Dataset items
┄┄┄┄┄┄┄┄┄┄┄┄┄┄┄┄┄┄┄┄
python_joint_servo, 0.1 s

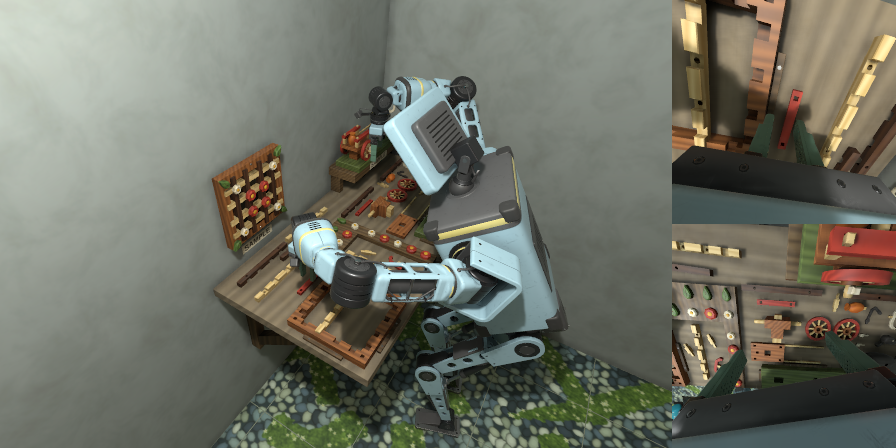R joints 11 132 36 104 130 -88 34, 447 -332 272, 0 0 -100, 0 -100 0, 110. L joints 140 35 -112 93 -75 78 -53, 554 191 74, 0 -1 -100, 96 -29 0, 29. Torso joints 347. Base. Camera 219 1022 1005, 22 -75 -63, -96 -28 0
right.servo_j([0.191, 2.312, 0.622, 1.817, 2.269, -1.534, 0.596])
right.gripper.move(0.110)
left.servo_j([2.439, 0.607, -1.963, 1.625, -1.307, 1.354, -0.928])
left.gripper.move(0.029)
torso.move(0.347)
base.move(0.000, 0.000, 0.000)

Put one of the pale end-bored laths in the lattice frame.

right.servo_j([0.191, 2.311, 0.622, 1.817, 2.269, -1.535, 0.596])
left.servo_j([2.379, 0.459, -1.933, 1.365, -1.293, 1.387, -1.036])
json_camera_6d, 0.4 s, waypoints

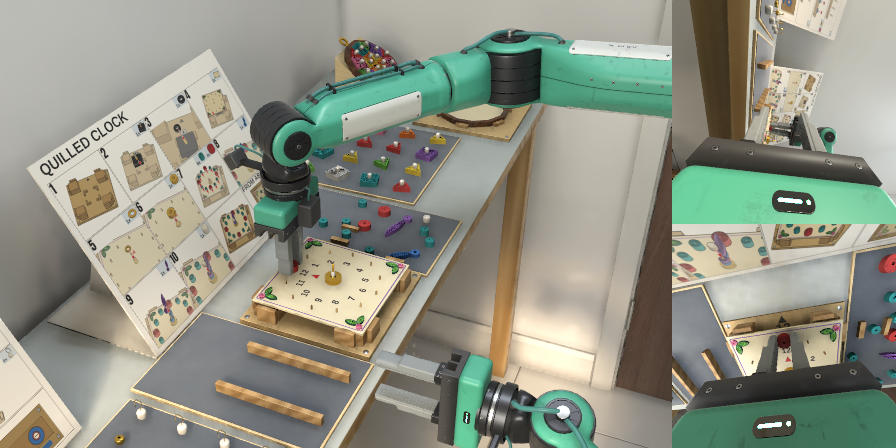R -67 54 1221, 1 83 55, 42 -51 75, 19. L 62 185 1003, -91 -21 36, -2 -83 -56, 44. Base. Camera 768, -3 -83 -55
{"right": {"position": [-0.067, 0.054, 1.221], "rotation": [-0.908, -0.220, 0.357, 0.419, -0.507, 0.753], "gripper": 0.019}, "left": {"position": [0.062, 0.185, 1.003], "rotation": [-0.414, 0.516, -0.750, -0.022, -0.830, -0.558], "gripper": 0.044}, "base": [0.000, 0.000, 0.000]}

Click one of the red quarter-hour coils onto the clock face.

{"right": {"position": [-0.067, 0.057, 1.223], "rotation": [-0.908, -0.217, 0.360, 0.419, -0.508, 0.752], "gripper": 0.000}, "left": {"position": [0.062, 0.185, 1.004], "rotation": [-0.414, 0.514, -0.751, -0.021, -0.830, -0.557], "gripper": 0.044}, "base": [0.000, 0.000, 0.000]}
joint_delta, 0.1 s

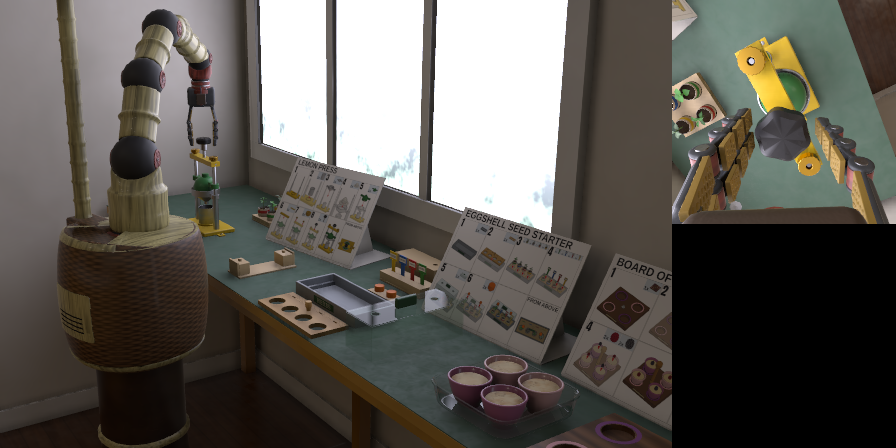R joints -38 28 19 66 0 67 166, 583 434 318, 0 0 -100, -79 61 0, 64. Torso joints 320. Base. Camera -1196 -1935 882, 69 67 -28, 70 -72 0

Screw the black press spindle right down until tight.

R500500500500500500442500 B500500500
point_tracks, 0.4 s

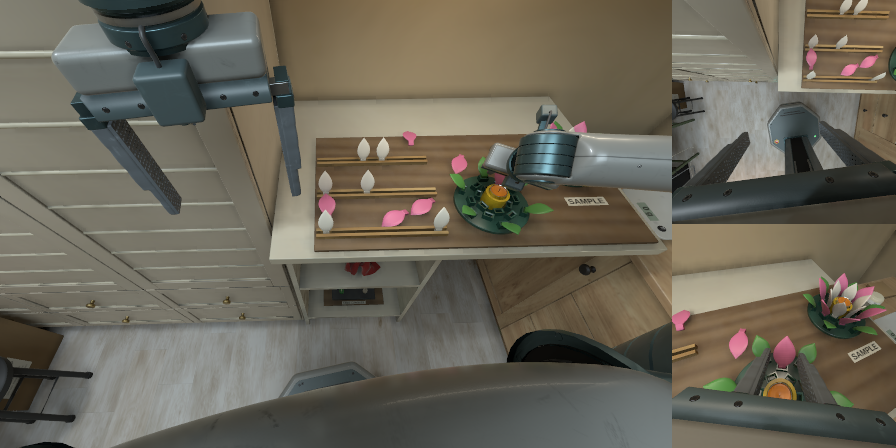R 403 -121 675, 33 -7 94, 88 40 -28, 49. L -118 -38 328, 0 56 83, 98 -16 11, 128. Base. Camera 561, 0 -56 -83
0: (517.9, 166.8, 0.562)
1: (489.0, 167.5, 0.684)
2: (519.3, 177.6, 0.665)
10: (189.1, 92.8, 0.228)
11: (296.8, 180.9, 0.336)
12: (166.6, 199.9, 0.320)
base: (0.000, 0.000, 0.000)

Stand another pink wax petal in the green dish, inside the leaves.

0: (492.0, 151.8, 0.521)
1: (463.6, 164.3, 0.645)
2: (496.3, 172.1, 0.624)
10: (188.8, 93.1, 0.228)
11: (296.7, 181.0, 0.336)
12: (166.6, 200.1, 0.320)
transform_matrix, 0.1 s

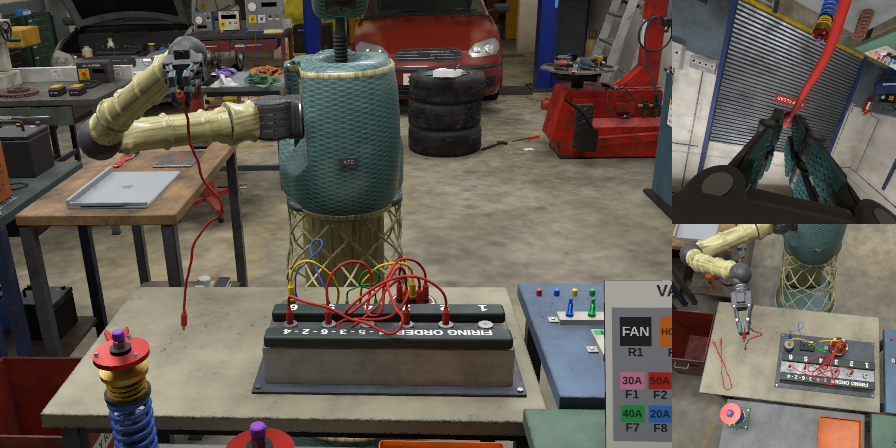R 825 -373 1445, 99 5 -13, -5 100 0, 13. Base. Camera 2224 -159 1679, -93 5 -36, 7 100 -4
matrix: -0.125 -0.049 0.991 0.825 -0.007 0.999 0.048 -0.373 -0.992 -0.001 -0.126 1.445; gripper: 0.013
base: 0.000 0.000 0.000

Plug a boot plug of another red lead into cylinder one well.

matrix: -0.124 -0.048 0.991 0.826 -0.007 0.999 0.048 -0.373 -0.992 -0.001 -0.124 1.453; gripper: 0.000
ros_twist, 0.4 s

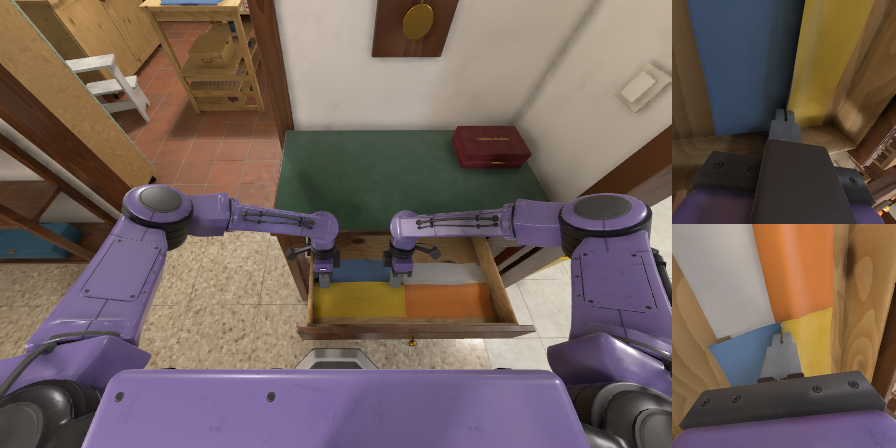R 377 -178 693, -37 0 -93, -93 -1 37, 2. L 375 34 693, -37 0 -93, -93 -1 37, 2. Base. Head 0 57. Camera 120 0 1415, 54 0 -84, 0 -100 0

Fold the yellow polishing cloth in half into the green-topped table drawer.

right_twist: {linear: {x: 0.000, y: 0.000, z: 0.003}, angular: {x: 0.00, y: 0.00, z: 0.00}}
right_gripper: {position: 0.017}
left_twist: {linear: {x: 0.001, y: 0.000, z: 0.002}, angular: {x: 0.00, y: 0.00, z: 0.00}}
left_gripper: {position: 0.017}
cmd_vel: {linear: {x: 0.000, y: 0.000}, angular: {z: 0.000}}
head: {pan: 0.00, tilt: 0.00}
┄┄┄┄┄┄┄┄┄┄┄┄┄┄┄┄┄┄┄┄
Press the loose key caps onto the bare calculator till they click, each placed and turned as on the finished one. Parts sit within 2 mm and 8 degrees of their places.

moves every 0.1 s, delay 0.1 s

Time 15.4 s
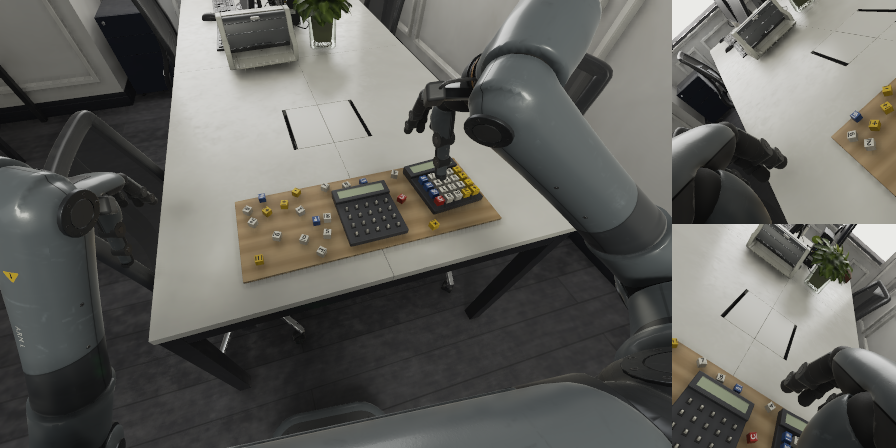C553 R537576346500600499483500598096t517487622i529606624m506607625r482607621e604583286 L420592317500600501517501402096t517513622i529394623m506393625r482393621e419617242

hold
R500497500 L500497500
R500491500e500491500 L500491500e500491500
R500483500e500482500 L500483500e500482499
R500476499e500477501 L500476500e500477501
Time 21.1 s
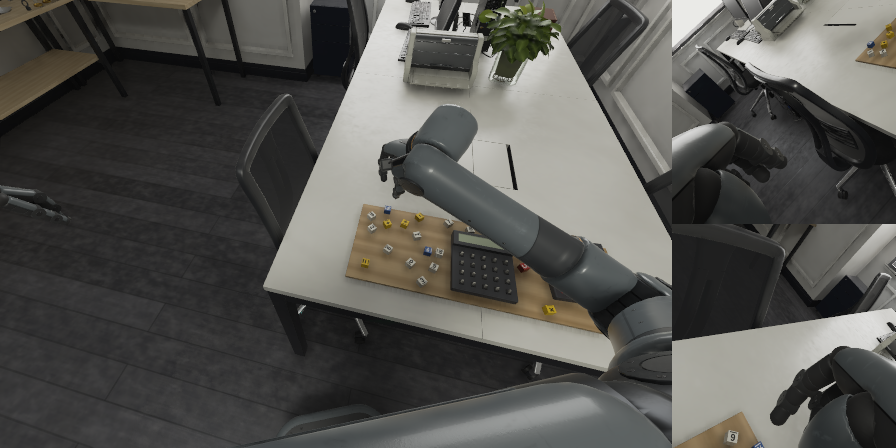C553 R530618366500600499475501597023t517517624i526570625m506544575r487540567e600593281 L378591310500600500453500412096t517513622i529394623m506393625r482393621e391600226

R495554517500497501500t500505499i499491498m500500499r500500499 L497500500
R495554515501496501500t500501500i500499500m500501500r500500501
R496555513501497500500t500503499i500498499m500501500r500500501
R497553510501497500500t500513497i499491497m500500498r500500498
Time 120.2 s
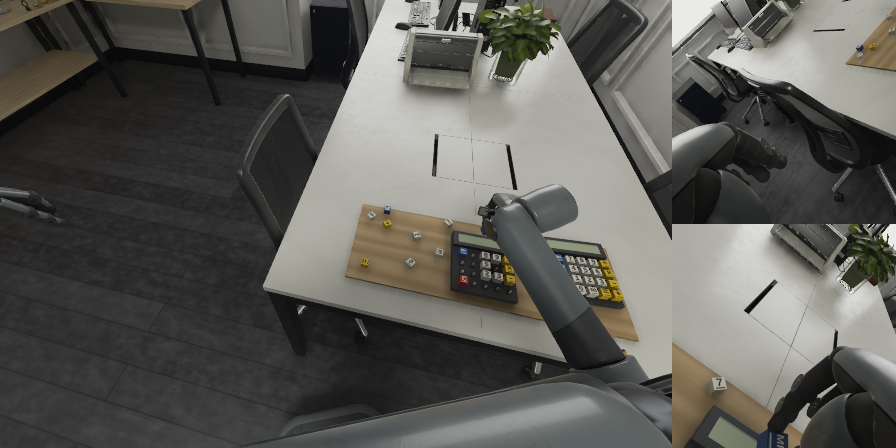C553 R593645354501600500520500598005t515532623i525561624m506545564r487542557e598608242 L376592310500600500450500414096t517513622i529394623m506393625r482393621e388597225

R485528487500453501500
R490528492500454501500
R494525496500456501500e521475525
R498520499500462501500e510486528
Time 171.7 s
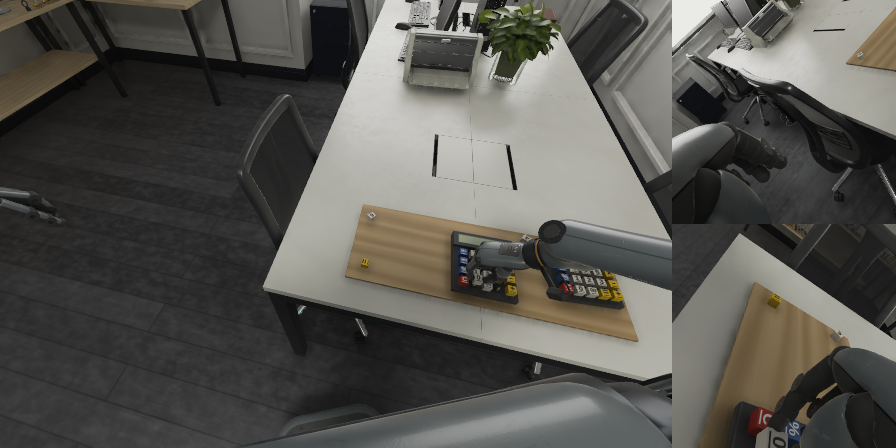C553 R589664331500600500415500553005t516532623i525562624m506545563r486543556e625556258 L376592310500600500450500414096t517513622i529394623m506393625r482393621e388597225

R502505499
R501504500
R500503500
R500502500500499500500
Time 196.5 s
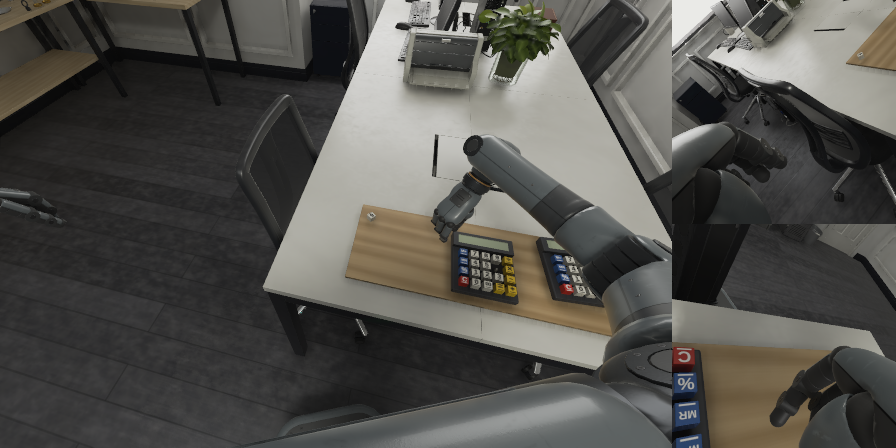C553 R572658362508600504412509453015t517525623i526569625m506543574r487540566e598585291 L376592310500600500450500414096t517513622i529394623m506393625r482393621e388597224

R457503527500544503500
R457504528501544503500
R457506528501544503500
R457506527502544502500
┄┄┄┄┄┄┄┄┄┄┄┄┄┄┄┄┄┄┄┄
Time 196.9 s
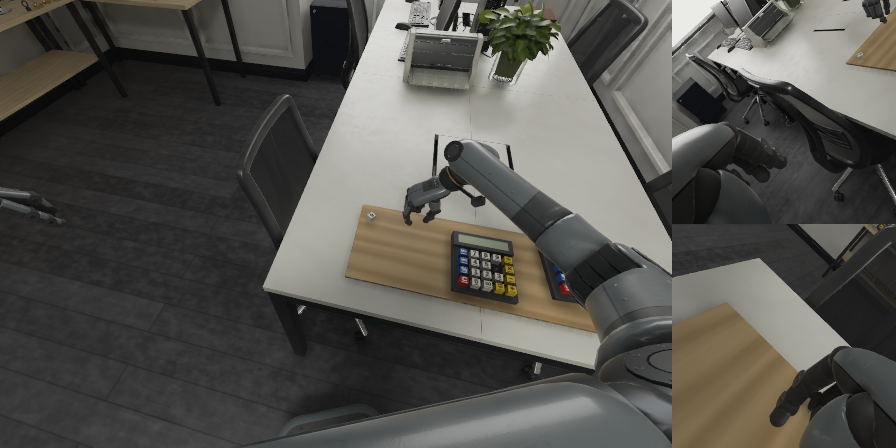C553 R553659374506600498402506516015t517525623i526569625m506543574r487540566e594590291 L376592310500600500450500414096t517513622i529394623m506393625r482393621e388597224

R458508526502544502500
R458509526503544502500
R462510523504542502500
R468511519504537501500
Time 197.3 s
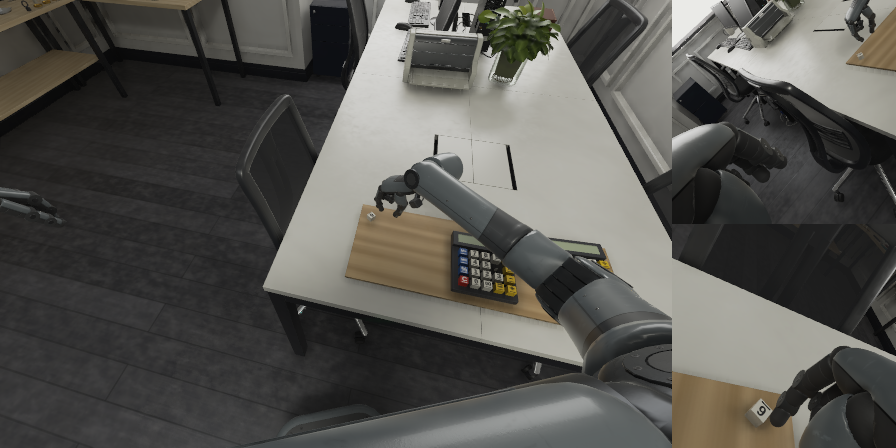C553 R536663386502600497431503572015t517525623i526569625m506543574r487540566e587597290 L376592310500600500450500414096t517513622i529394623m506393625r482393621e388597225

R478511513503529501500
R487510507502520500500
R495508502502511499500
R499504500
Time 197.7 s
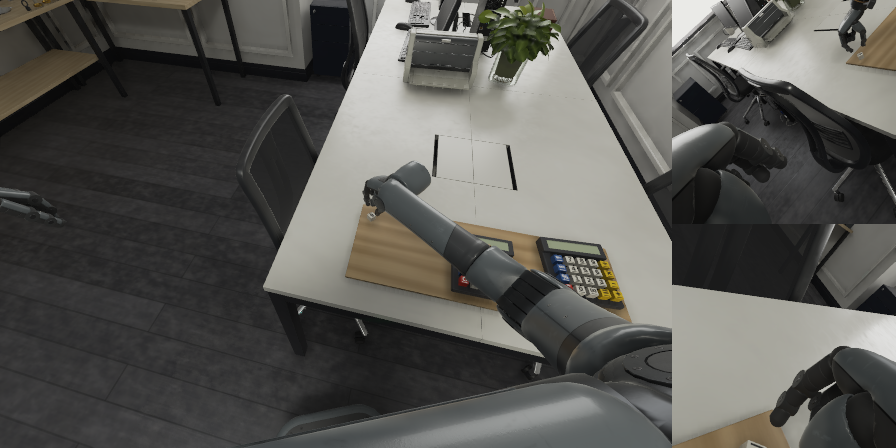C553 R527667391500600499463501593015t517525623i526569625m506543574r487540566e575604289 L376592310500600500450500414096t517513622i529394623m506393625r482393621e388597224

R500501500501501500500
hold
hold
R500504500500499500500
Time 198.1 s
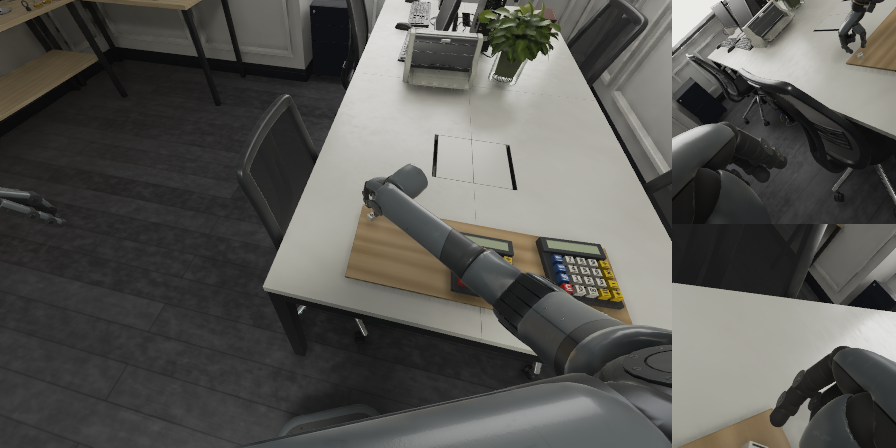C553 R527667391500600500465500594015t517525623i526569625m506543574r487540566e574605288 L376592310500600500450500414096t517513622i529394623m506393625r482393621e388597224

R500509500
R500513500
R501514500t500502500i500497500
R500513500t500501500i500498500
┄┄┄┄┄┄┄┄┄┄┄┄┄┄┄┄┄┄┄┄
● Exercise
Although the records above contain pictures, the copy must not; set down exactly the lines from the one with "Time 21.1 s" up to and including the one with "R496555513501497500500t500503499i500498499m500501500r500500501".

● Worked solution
Time 21.1 s
C553 R530618366500600499475501597023t517517624i526570625m506544575r487540567e600593281 L378591310500600500453500412096t517513622i529394623m506393625r482393621e391600226

R495554517500497501500t500505499i499491498m500500499r500500499 L497500500
R495554515501496501500t500501500i500499500m500501500r500500501
R496555513501497500500t500503499i500498499m500501500r500500501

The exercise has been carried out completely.